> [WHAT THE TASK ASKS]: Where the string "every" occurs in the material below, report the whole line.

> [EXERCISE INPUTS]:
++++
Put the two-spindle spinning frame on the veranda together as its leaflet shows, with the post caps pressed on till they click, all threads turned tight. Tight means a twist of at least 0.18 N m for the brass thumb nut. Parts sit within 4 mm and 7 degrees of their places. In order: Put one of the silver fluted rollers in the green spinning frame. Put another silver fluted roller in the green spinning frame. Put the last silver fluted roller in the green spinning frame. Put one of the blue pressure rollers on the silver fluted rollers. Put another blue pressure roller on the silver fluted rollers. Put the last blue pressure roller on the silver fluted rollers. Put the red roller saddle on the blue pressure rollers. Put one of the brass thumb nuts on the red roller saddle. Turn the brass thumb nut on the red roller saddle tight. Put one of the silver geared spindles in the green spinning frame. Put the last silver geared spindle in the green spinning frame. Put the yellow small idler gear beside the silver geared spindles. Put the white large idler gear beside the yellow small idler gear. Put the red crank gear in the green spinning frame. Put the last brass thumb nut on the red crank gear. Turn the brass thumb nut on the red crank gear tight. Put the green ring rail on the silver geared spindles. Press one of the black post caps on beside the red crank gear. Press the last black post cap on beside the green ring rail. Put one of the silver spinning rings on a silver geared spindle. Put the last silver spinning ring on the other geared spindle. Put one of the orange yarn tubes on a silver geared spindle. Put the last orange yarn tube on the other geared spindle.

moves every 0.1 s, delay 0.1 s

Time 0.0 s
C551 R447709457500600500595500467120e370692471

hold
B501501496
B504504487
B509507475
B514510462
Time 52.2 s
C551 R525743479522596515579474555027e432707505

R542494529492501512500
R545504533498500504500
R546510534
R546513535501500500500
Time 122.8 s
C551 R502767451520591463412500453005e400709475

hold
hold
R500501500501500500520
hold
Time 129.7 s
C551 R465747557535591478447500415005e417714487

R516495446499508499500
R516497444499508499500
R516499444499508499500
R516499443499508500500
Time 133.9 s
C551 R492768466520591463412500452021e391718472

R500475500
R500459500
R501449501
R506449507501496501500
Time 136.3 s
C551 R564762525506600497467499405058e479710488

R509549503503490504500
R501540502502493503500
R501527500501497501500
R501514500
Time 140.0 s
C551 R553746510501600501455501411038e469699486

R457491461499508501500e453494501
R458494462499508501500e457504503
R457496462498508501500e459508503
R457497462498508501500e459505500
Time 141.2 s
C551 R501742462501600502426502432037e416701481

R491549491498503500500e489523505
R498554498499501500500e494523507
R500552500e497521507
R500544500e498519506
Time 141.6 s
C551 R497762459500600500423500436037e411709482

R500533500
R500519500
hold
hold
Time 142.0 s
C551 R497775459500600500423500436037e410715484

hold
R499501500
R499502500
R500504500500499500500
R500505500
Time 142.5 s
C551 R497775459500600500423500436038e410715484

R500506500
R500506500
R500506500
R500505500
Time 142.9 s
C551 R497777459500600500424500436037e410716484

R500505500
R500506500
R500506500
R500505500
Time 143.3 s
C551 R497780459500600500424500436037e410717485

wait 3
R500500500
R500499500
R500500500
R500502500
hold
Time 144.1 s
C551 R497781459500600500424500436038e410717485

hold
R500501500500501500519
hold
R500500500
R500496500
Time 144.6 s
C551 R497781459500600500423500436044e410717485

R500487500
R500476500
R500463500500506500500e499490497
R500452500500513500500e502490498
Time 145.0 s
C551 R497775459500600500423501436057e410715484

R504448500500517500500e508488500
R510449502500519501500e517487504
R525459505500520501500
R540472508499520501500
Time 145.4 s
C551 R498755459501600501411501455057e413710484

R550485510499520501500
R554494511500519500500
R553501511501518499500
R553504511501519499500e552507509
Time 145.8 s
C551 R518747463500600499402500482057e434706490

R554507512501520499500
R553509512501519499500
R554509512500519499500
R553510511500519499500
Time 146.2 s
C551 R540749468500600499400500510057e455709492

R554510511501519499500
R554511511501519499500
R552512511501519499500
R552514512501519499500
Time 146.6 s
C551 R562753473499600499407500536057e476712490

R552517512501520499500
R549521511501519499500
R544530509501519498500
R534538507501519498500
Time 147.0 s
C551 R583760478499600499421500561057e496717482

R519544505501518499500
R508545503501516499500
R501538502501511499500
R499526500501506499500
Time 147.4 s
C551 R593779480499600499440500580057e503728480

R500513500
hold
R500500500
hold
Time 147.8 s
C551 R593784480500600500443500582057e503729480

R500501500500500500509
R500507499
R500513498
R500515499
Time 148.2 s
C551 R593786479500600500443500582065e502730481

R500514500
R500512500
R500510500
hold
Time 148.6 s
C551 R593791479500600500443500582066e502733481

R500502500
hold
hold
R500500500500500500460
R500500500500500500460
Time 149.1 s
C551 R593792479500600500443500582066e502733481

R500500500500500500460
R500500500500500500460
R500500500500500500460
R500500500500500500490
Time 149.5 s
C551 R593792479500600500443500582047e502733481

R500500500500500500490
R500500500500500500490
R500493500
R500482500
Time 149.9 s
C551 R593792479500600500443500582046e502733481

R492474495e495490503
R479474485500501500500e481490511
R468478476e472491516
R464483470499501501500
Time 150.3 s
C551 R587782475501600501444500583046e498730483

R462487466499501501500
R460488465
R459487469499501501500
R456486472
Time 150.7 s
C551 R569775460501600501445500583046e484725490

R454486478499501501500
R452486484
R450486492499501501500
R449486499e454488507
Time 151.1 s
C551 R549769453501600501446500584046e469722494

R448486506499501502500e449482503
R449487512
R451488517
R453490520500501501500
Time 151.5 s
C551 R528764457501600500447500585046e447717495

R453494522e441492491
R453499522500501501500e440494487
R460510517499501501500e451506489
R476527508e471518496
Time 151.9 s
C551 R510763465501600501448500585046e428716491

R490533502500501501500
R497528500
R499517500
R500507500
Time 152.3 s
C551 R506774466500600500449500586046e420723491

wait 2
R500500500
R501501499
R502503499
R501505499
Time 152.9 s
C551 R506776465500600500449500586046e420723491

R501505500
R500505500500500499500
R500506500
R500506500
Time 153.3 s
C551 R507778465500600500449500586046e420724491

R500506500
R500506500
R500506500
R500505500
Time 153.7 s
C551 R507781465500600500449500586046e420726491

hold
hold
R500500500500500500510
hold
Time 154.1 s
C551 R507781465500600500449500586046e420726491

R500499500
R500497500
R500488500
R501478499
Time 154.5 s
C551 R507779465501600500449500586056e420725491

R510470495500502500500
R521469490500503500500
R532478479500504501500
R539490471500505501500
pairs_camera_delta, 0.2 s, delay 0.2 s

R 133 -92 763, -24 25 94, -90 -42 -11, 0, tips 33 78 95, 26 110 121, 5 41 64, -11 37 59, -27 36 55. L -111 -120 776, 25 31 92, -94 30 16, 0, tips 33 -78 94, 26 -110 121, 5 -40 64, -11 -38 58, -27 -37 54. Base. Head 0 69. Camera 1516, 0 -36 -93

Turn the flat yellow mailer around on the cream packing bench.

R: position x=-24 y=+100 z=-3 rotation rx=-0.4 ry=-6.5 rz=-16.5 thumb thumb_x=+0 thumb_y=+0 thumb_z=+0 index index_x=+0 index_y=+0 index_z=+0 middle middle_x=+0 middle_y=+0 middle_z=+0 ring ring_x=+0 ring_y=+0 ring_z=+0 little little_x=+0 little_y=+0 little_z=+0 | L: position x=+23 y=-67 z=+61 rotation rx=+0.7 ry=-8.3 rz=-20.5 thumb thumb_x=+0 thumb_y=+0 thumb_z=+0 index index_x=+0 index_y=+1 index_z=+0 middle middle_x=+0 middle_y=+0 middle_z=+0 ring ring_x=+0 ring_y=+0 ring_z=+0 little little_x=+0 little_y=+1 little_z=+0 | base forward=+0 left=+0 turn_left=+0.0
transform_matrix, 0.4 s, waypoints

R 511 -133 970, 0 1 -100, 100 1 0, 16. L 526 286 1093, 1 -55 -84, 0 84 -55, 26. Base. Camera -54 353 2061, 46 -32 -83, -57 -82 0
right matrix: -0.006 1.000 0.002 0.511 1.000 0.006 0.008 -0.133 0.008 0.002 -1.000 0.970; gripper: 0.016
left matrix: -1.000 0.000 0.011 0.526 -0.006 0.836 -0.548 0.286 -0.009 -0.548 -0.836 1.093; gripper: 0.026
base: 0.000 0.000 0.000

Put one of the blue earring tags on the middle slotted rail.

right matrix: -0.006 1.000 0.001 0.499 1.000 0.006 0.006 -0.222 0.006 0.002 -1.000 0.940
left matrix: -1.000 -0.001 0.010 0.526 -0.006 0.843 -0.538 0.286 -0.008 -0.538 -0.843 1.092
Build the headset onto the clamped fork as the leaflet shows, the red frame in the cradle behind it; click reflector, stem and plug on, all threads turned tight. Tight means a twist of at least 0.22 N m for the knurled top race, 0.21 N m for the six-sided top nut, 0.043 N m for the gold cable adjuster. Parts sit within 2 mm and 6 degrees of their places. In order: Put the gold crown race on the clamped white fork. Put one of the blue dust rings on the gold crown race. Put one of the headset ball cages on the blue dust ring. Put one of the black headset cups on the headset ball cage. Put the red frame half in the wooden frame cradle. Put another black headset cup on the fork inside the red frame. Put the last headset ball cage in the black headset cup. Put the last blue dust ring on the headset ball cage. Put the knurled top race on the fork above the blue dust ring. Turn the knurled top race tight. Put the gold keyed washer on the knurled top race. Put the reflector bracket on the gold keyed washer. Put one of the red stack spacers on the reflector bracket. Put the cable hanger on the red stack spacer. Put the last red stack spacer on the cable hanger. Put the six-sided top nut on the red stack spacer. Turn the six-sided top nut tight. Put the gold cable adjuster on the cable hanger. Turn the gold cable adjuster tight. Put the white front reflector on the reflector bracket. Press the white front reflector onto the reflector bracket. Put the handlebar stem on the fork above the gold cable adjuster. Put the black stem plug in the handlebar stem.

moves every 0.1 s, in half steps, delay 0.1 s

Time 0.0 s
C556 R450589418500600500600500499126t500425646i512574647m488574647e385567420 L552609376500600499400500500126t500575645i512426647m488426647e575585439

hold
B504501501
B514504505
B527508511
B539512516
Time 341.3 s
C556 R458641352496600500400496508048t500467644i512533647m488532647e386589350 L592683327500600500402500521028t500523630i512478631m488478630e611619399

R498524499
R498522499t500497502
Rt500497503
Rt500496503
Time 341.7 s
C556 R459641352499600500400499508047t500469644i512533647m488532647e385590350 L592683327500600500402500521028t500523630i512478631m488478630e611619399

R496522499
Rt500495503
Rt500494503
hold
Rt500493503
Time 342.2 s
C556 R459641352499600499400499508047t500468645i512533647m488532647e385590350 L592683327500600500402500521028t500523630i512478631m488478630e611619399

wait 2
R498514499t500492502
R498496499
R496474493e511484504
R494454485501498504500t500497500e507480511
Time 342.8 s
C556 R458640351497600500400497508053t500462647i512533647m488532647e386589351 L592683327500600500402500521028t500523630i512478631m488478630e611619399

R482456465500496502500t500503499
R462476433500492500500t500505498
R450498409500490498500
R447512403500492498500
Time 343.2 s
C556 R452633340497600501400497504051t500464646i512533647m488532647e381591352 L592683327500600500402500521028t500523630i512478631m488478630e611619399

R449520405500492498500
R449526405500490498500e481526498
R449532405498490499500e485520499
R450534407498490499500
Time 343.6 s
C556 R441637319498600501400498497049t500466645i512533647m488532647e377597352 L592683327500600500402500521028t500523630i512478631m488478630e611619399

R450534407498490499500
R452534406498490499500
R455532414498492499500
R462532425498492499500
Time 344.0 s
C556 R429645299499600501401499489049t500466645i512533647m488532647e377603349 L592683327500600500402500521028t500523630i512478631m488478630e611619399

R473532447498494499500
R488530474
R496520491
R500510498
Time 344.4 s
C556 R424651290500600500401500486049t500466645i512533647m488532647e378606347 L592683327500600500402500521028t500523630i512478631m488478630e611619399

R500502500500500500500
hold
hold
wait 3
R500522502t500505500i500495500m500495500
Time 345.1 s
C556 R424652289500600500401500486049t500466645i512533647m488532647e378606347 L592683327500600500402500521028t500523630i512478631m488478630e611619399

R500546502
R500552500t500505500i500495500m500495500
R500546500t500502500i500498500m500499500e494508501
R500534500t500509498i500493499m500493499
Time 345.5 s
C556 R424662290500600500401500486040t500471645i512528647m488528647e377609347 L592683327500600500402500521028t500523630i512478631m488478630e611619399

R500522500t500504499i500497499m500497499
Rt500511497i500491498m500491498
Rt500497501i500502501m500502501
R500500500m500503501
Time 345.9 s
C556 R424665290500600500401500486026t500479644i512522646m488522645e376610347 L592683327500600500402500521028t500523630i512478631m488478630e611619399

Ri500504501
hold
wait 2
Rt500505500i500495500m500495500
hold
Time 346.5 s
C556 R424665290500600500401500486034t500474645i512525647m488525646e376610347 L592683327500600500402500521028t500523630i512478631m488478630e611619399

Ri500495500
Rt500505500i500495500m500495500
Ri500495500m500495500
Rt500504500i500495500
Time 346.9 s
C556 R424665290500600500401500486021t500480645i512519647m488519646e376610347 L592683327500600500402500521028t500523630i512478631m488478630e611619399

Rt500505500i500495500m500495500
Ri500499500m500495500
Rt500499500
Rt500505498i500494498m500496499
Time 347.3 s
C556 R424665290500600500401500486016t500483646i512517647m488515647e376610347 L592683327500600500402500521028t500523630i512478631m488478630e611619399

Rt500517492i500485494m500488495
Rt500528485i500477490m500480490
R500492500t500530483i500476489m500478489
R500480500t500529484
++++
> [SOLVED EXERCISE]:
moves every 0.1 s, delay 0.1 s
moves every 0.1 s, in half steps, delay 0.1 s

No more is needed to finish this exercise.